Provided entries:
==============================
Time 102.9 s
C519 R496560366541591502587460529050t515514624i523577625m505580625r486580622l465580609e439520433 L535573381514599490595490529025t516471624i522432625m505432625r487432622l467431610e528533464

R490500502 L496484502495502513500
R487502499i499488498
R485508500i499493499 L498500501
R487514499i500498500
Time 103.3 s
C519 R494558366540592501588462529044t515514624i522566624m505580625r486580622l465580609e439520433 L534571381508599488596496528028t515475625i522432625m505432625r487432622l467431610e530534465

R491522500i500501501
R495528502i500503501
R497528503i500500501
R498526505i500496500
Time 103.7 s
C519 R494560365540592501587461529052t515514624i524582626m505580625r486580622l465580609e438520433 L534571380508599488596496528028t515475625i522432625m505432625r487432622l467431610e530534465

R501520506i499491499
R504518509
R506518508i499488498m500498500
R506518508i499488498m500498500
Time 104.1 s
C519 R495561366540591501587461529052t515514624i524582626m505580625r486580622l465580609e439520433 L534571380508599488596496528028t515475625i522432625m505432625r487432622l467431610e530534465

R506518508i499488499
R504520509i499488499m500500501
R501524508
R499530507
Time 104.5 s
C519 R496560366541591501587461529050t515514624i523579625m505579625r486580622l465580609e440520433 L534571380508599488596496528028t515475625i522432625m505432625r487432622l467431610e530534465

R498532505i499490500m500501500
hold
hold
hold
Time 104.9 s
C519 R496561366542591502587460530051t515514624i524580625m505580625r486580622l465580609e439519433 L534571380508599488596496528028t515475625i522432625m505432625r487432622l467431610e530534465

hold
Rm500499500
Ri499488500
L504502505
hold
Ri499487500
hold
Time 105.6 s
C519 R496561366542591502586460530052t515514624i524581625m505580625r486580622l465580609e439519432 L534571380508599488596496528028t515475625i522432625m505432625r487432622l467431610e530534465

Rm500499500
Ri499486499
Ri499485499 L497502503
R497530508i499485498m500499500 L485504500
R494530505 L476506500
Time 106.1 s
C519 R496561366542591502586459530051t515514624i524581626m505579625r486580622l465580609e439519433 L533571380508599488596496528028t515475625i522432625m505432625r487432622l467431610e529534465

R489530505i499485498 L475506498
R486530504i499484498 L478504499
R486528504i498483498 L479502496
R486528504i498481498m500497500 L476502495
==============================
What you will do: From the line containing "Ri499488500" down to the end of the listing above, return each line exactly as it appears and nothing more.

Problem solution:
Ri499488500
L504502505
hold
Ri499487500
hold
Time 105.6 s
C519 R496561366542591502586460530052t515514624i524581625m505580625r486580622l465580609e439519432 L534571380508599488596496528028t515475625i522432625m505432625r487432622l467431610e530534465

Rm500499500
Ri499486499
Ri499485499 L497502503
R497530508i499485498m500499500 L485504500
R494530505 L476506500
Time 106.1 s
C519 R496561366542591502586459530051t515514624i524581626m505579625r486580622l465580609e439519433 L533571380508599488596496528028t515475625i522432625m505432625r487432622l467431610e529534465

R489530505i499485498 L475506498
R486530504i499484498 L478504499
R486528504i498483498 L479502496
R486528504i498481498m500497500 L476502495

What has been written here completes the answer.